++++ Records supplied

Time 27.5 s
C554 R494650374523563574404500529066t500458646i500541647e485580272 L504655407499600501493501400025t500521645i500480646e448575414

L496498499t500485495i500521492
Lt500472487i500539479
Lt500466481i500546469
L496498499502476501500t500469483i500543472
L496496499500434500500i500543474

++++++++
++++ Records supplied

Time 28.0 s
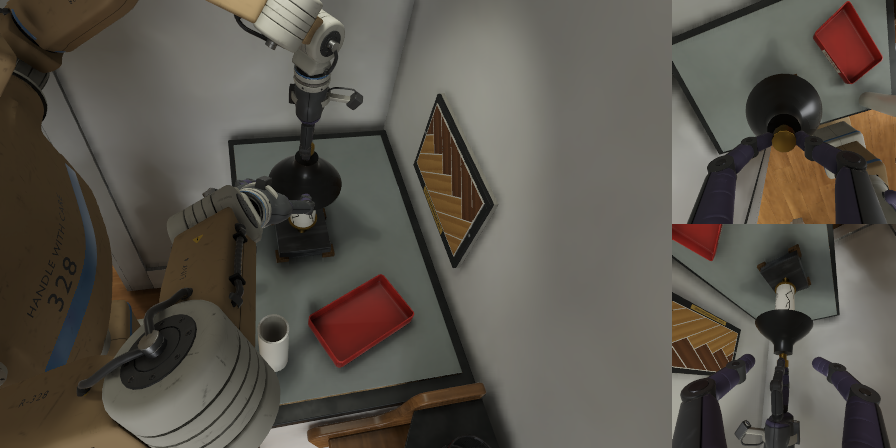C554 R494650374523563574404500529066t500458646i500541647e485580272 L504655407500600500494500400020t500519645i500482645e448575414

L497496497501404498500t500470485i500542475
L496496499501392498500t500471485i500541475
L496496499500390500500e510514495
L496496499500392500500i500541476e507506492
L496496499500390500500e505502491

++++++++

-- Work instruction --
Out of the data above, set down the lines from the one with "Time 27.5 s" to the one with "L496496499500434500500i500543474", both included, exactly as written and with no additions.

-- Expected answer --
Time 27.5 s
C554 R494650374523563574404500529066t500458646i500541647e485580272 L504655407499600501493501400025t500521645i500480646e448575414

L496498499t500485495i500521492
Lt500472487i500539479
Lt500466481i500546469
L496498499502476501500t500469483i500543472
L496496499500434500500i500543474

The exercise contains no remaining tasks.